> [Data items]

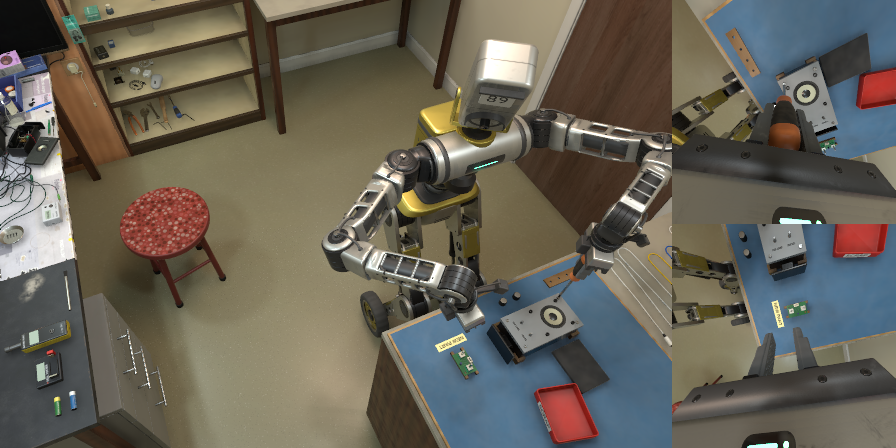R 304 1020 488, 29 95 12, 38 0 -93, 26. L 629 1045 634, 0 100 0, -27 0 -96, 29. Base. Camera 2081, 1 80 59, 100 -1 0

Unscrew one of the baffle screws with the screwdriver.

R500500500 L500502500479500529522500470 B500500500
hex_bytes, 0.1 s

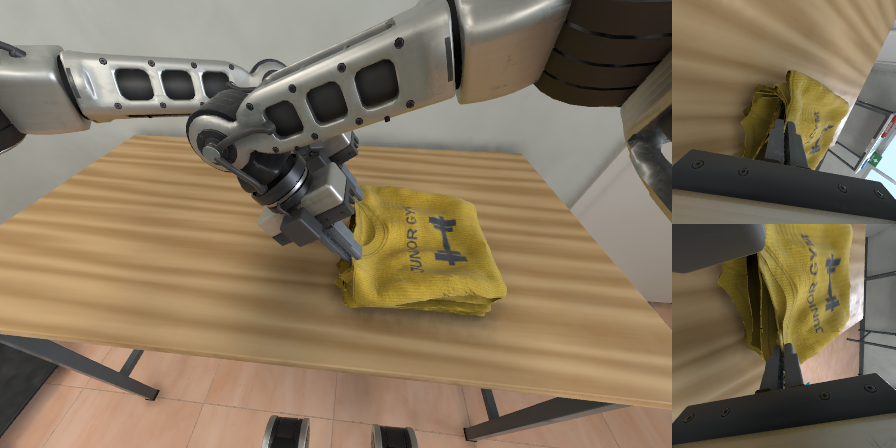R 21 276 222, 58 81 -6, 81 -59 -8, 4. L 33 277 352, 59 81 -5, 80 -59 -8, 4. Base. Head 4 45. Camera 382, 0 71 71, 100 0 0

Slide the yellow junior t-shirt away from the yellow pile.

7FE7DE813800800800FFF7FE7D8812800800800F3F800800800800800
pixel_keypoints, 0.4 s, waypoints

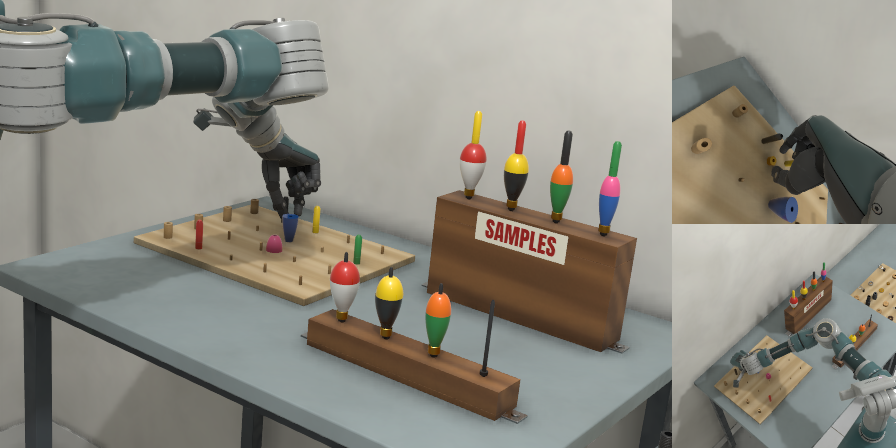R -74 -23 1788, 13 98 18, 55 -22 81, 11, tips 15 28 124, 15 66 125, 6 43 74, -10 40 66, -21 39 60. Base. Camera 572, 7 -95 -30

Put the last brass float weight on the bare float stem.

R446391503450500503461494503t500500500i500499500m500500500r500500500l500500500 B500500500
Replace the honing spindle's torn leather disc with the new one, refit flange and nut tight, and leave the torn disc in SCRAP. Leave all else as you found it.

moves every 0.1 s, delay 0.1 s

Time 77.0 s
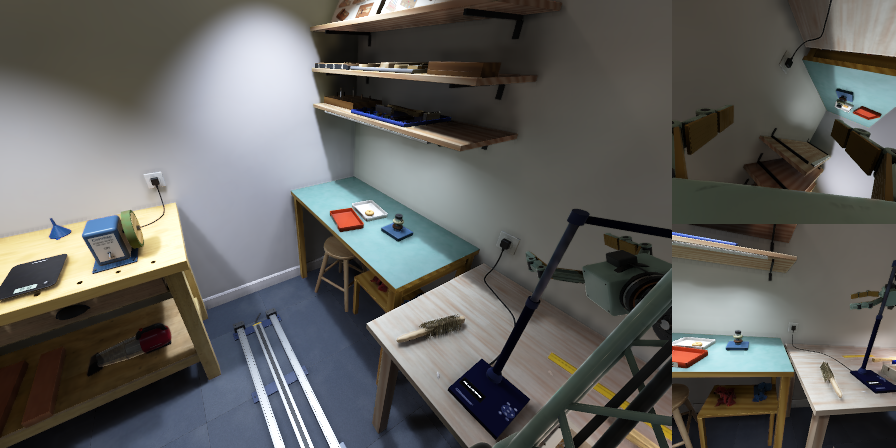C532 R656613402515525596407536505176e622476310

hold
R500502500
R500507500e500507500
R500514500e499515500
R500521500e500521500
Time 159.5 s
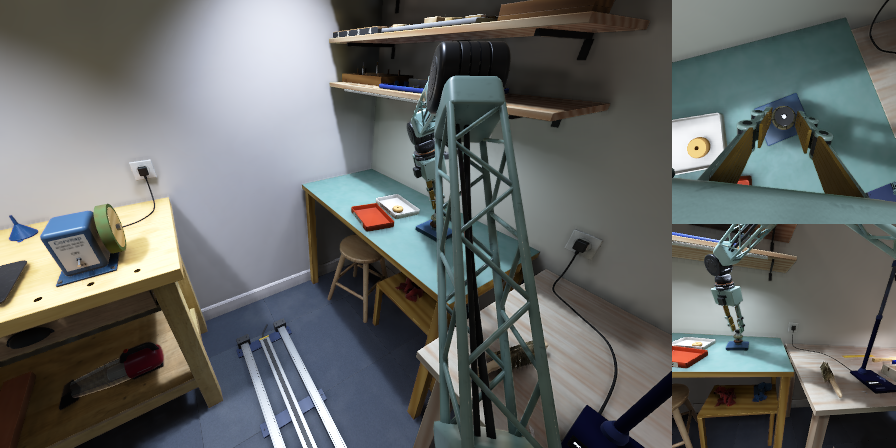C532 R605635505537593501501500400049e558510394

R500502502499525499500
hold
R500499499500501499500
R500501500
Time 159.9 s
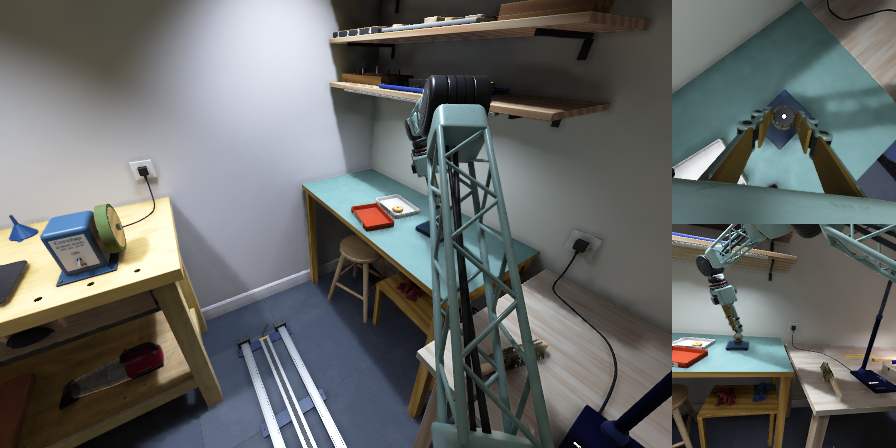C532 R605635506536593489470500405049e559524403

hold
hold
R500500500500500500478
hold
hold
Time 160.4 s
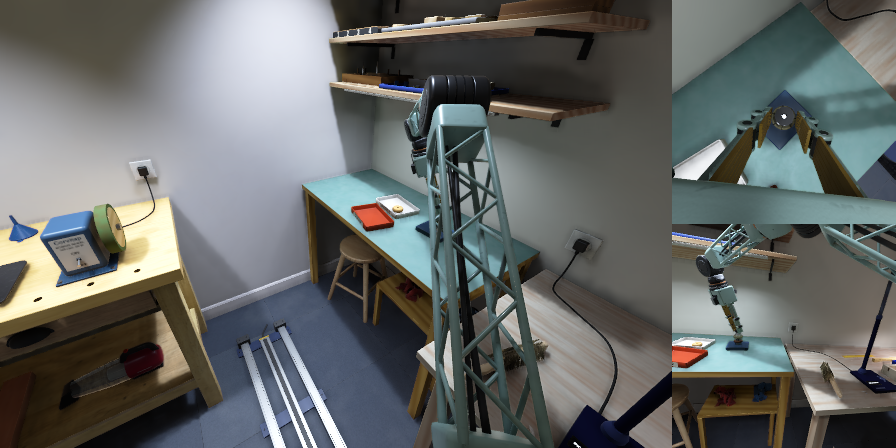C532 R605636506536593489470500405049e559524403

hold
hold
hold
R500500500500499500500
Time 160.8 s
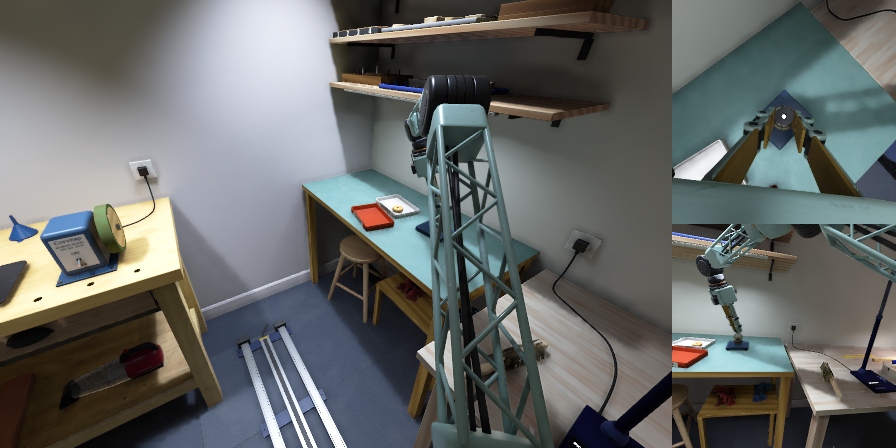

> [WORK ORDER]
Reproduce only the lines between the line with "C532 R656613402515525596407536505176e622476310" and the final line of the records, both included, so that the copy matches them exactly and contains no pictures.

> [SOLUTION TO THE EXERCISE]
C532 R656613402515525596407536505176e622476310

hold
R500502500
R500507500e500507500
R500514500e499515500
R500521500e500521500
Time 159.5 s
C532 R605635505537593501501500400049e558510394

R500502502499525499500
hold
R500499499500501499500
R500501500
Time 159.9 s
C532 R605635506536593489470500405049e559524403

hold
hold
R500500500500500500478
hold
hold
Time 160.4 s
C532 R605636506536593489470500405049e559524403

hold
hold
hold
R500500500500499500500
Time 160.8 s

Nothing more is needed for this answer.